Nel diluvio di messaggi che hanno celebrato il più scomodo tra gli esponenti della politica italiana, molti si sono abbandonati alla retorica, come sempre in questi casi. Qualcuno no. Come il Dalai Lama, per la cui causa, quella del popolo tibetano, Pannella si è battuto. La comunità ebraica, che nel leader radicale vedeva un grande amico di capace di restare tale anche nei momenti difficili. I detenuti di Bologna, che hanno proclamato uno sciopero della fame in suo onore. Carlo Freccero, che gli riconosce il merito di aver cambiato per sempre la televisione italiana con un solo gesto: quello di presentarsi imbavagliato.

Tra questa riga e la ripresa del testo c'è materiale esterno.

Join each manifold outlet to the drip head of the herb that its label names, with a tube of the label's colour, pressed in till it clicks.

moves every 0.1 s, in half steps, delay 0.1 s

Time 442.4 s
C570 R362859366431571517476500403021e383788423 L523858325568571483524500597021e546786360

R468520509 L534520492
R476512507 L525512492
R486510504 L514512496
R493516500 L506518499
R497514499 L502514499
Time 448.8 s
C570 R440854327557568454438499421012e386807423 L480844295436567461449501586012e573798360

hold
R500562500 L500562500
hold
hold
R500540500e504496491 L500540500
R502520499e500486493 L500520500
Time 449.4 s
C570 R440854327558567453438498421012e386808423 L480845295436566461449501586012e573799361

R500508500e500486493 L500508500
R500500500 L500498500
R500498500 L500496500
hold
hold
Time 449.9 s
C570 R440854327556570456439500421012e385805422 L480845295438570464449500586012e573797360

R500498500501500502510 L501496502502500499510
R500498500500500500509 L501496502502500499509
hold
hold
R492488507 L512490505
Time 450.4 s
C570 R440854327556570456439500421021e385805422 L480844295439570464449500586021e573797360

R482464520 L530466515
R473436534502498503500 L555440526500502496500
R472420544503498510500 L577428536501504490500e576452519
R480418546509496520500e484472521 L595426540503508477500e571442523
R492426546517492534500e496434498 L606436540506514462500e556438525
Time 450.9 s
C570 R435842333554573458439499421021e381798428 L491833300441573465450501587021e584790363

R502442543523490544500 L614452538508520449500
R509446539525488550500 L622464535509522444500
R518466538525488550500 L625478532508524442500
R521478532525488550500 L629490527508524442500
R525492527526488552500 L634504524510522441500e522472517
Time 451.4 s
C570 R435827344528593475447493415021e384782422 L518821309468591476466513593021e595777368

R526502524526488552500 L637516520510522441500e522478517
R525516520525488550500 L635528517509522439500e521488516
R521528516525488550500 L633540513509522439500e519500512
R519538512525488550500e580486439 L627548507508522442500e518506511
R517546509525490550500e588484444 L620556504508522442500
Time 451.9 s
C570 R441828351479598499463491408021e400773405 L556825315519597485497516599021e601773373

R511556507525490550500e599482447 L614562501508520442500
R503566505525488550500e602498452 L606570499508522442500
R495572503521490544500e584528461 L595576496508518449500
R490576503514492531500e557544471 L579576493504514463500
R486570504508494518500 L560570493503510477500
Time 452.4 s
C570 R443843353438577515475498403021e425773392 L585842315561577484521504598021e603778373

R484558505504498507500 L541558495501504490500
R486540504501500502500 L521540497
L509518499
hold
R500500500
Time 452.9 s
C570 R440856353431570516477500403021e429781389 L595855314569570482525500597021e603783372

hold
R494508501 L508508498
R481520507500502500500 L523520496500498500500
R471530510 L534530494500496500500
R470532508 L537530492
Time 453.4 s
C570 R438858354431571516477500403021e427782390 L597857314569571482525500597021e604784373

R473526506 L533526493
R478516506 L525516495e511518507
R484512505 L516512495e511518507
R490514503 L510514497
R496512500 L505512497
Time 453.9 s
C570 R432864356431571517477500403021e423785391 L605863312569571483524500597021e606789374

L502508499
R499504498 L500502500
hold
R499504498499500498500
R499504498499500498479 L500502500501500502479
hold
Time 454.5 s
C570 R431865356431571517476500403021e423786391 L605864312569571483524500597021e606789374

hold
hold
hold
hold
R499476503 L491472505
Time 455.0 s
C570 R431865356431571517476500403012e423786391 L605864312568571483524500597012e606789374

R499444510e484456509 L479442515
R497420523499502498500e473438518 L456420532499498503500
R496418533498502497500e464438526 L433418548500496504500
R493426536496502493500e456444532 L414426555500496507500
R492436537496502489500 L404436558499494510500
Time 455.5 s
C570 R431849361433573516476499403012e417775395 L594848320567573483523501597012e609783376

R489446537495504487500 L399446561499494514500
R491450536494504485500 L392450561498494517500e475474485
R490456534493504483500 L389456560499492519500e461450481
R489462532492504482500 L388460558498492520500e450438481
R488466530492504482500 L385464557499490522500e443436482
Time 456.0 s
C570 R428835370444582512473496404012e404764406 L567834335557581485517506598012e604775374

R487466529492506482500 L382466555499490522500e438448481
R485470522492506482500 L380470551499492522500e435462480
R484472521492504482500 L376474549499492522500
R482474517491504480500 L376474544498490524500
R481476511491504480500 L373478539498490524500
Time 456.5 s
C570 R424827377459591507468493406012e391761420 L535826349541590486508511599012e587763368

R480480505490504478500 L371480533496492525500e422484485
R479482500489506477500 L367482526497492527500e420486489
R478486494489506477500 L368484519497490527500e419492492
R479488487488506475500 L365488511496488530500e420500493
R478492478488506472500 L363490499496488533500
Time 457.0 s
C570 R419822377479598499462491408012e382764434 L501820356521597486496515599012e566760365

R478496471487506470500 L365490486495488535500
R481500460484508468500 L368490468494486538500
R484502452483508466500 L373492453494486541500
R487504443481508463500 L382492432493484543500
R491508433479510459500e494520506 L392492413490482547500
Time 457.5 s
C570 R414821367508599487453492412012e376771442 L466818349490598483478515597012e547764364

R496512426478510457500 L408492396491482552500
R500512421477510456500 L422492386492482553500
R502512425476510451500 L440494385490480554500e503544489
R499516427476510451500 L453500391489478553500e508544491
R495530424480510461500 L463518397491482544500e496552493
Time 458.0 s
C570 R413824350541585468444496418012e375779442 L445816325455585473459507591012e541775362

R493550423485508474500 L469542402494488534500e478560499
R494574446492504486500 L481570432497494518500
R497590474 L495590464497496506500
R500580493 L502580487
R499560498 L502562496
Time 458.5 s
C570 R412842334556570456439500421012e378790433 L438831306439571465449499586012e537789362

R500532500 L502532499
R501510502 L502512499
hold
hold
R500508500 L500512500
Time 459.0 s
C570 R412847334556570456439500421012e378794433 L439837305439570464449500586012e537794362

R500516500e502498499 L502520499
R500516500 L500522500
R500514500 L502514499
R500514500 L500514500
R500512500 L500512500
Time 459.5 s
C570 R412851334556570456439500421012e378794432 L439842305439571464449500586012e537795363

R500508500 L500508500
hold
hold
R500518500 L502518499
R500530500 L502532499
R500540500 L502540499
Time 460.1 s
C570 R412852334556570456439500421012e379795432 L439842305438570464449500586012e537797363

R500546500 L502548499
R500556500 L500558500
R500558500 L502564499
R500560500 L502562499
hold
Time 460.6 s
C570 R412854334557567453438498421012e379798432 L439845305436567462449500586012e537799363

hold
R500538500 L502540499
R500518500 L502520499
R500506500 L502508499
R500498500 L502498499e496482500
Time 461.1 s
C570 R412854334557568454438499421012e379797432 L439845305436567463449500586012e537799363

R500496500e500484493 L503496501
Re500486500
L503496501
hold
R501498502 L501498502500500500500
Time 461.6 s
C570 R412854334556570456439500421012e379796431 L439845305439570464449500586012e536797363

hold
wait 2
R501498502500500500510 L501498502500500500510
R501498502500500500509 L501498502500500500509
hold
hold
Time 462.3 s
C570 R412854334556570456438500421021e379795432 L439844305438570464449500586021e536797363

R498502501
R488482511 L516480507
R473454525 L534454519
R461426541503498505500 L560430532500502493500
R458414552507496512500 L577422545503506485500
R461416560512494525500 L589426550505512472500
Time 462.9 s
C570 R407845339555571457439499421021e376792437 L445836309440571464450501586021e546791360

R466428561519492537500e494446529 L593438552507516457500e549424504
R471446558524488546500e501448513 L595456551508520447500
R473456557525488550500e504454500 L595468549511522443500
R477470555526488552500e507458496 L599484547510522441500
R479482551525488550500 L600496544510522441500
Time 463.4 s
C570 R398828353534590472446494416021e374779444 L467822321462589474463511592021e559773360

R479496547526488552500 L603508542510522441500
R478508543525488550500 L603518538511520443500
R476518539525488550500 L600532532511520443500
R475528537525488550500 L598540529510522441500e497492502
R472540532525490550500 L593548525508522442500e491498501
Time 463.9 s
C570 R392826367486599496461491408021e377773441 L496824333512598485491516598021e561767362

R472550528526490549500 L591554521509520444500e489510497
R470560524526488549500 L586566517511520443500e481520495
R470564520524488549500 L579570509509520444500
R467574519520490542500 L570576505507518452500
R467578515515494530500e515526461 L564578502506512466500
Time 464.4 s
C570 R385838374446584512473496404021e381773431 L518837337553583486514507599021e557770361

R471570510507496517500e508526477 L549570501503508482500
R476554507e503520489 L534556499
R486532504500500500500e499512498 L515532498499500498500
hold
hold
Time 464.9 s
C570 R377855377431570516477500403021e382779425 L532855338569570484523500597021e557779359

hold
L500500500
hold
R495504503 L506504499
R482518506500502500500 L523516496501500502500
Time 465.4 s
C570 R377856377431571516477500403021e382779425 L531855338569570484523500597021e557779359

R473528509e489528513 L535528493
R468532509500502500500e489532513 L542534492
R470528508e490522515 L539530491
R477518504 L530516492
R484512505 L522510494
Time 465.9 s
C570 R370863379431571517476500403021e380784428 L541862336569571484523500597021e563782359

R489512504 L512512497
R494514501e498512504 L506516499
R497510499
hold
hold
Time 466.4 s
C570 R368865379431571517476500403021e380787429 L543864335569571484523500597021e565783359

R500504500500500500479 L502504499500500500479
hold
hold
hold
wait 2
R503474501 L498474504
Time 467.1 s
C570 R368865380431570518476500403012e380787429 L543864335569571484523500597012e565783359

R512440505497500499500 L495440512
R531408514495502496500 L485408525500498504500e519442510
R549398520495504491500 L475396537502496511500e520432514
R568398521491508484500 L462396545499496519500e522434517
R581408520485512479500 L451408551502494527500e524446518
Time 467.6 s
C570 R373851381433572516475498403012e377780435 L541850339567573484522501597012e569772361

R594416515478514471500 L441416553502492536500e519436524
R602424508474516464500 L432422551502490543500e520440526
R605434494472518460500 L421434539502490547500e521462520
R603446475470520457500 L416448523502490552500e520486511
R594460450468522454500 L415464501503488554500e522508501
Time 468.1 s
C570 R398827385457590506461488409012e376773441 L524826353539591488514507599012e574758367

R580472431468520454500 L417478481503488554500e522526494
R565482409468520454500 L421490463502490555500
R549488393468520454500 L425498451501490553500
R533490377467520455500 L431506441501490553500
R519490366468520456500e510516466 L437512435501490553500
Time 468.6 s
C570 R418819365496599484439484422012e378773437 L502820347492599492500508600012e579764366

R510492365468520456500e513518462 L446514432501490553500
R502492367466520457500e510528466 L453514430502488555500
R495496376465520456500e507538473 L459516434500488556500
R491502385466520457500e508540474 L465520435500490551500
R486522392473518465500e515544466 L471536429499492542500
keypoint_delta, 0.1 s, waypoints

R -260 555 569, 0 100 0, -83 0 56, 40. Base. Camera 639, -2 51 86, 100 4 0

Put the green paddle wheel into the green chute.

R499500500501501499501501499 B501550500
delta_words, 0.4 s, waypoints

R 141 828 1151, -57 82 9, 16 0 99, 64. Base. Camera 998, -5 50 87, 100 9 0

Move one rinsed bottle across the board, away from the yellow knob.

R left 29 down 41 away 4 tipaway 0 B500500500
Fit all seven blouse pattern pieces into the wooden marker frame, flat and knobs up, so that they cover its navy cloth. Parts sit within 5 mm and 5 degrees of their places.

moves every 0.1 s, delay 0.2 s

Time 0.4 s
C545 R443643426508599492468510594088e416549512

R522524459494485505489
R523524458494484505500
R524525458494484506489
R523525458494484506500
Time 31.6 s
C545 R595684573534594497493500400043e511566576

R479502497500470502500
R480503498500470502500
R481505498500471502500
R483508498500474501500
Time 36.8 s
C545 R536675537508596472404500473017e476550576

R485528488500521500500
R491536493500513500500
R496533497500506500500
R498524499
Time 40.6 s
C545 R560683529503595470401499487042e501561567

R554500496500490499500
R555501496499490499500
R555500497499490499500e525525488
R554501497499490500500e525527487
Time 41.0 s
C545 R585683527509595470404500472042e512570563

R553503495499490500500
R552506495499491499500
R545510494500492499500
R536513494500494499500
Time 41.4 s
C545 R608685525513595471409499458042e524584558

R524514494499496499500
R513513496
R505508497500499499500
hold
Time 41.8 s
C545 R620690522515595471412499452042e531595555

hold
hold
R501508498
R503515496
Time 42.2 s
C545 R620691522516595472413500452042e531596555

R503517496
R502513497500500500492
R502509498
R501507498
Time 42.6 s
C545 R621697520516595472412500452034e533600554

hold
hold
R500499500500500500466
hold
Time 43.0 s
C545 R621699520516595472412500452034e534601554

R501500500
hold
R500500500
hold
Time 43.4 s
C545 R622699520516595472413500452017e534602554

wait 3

Molte più persone lo hanno onorato in quella piazza moderna che sono i social, e lì qualcuno ha ricordato che però era liberista, chiedendosi come si fa a rimpiangere uno che era contro l’articolo 18. Perché chi vive di rancore è così, e non può farci niente. Ci sono state molte ipocrisie nella cerimonia degli addii, magari intrecciate con un dolore sincero. Quelle di chi ha rivendicato la militanza comune delle origini, dopo aver speso buona parte della vita impegnato quasi sempre su fronti opposti. Quella di chi non ha mosso un dito per rendergli l’onore che da vivo avrebbe meritato, nominandolo senatore a vita. Quella, soprattutto, di chi ha applaudito tutte le sue battaglie di ieri, glissando con poco pudore su quelle di oggi. Come la campagna per rendere civili le galere: niente e nessuno, neppure un papa a Montecitorio e l’essere riuscito come – solo Pannella poteva fare – ad arruolare Napolitano, ha potuto smuovere il dogma per cui la galera viene prima di tutto, sennò gli elettori forcaioli si risentono.
Chissà se di fronte alla salma di Pannella è sfilato anche Giovanni D’Urso, il magistrato sequestrato nel 1980 dalle Br. Per liberarlo chiedevano che un comunicato venisse letto in tv. Tutti, proprio tutti, erano pronti a sacrificarlo pur di non concedere una tale enormità. I radicali misero a disposizione il loro spazio elettorale e gli salvarono la pelle. Chissà se se ne è ricordato.

I radicali li ha formati Pannella. Hanno i loro difetti tra i quali l’ipocrisia non figura. Non la ha mandata a dire Emma Bonino: «In vita non ha mai avuto riconoscimenti adeguati». Più secco e severo lo storico direttore di Radio Radicale Massimo Bordin: «Doveva morire per ottenere un’attenzione corale». Comprensibile ma non del tutto giusto: l’attenzione che i media e i partiti di potere hanno cercato per decenni di negargli, Pannella ha sempre saputo come strapparla lo stesso. Non sempre ha vinto, ma a porre i suoi temi in testa all’agenda del Paese prima, e del Palazzo poi, ci è riuscito sempre.

Marco Pannella sarà sepolto a Teramo, ma il vero funerale «laico» sarà oggi pomeriggio a piazza Navona. Non è certo una piazza scelta a caso. È quella dove, il 13 maggio 1974, iniziarono i festeggiamenti per la vittoria nel referendum sul divorzio, la sera che più di ogni altro giorno, almeno sul fronte dei diritti civili, cambiò l’Italia e chiuse il sipario sul Paese del dopoguerra, quello che era stato laico solo di nome.